Looking for more efficiencies, Satterfield envisions leveraging the devices for other tasks.


"There is opportunity for further inventory capabilities, planogram execution, sign printing, in-store communications, assisted selling solutions, reporting and Web browsing," he said.


Ken Morris, a principal of Boston Retail Partners, said more retailers like Best Buy are moving in a mobile direction with mobile POS, meaning the "customer has become the point of sale."


"Product details and inventory information available through mobile can enable retailers to turn a 'B' or 'C' associate into an 'A' associate," Morris said.

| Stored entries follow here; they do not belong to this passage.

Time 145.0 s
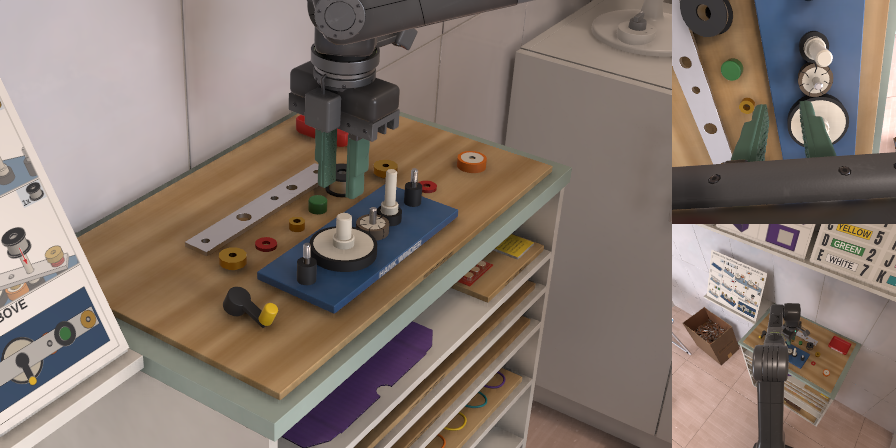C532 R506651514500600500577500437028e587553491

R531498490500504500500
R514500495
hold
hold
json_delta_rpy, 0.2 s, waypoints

Boston Retail Partner's 14th Annual POS Benchmarking retailer survey revealed the shift to mobile, with 91% of its respondents saying that increasing spending on mobile POS is either "very important" or "important." While traditional registers will still play a role, "it will continue to diminish" and that by the end of 2014, "the shift in point-of-sale hardware will be significant."


In sync, a 2012 Motorola Solutions' mPOS study found that 75% of retailers currently using fixed computers for customer-facing applications expect to use handheld computers, smartphones and tablets "in the near future."


Laura Klepacki is a contributing editor to Chain Store Age.